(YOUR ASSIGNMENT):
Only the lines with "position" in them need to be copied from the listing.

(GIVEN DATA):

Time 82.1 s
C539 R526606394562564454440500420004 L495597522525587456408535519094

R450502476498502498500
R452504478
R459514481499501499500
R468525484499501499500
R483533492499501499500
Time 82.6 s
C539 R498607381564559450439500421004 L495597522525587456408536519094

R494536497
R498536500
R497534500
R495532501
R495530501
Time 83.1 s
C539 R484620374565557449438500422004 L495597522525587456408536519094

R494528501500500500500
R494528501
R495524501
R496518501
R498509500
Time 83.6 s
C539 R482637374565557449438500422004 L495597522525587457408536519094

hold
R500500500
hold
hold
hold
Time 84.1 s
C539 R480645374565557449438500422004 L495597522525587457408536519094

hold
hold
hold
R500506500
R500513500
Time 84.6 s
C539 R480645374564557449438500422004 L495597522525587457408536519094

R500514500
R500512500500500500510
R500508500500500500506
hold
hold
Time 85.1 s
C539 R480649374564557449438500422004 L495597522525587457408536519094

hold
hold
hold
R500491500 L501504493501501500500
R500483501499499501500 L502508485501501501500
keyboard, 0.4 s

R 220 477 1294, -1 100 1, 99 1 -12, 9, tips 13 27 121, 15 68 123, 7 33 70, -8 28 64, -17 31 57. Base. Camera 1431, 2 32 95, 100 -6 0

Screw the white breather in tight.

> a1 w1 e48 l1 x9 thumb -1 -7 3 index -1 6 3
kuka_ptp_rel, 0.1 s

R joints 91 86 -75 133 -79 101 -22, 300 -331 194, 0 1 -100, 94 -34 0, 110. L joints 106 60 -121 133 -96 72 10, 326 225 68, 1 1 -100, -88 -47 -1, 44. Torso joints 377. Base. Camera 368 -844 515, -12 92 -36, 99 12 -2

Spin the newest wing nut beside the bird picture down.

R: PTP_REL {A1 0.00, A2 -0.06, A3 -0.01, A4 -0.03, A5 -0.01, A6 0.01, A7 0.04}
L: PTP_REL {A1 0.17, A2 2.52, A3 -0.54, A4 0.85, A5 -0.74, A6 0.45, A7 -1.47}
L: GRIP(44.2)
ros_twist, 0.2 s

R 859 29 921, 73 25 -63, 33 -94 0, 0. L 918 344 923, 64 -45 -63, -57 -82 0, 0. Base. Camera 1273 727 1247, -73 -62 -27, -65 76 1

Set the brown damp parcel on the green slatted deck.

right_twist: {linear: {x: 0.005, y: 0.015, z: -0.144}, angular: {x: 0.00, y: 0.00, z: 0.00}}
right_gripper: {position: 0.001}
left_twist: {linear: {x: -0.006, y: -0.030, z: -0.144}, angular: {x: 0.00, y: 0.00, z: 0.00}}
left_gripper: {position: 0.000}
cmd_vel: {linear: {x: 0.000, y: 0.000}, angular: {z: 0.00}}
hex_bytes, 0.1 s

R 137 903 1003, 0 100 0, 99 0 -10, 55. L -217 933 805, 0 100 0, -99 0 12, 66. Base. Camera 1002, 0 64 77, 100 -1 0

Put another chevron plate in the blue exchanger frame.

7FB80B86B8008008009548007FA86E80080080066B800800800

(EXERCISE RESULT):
right_gripper: {position: 0.001}
left_gripper: {position: 0.000}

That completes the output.